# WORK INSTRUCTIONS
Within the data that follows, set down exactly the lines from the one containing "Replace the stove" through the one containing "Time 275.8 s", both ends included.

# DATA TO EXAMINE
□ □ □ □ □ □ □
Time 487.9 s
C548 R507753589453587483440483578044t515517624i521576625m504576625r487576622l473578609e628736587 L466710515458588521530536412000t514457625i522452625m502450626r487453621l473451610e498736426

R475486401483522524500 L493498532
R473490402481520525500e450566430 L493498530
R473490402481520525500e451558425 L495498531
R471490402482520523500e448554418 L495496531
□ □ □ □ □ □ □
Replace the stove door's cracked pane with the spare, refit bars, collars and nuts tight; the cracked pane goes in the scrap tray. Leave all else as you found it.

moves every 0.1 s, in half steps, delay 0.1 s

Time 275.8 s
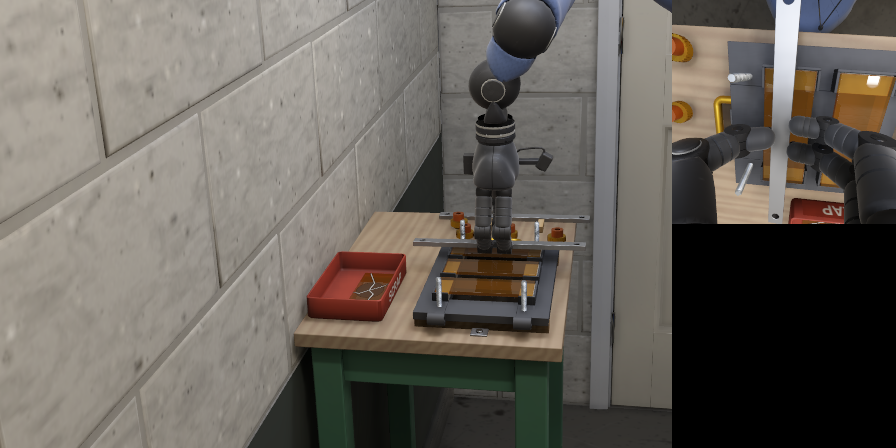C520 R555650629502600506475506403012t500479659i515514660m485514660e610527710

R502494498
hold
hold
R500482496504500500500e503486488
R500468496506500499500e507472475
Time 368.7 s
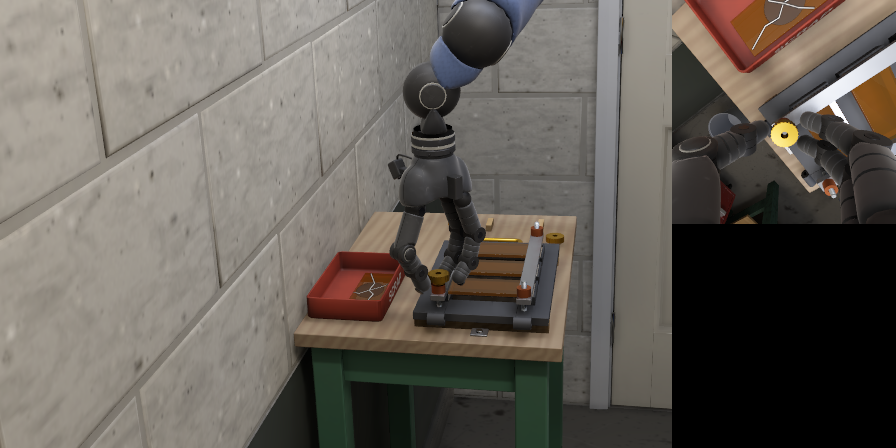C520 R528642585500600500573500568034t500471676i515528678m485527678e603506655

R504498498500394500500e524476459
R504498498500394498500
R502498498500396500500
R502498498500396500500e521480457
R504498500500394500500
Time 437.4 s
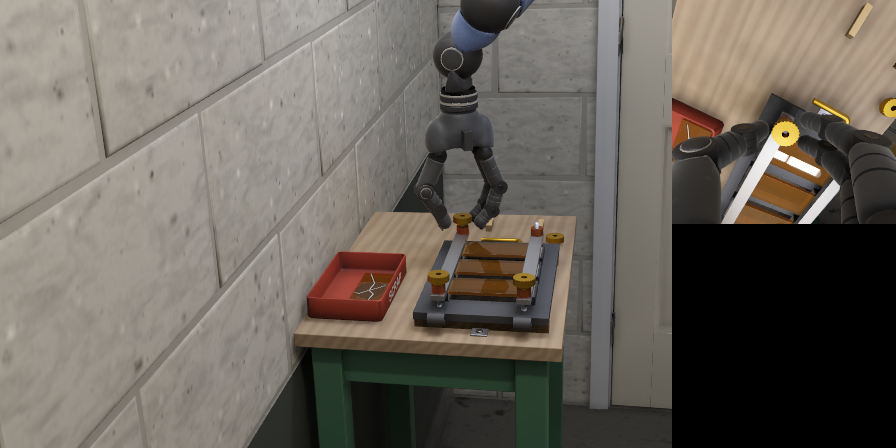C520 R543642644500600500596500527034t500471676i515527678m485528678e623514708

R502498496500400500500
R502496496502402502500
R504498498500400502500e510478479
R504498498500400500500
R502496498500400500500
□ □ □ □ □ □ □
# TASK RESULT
Replace the stove door's cracked pane with the spare, refit bars, collars and nuts tight; the cracked pane goes in the scrap tray. Leave all else as you found it.

moves every 0.1 s, in half steps, delay 0.1 s

Time 275.8 s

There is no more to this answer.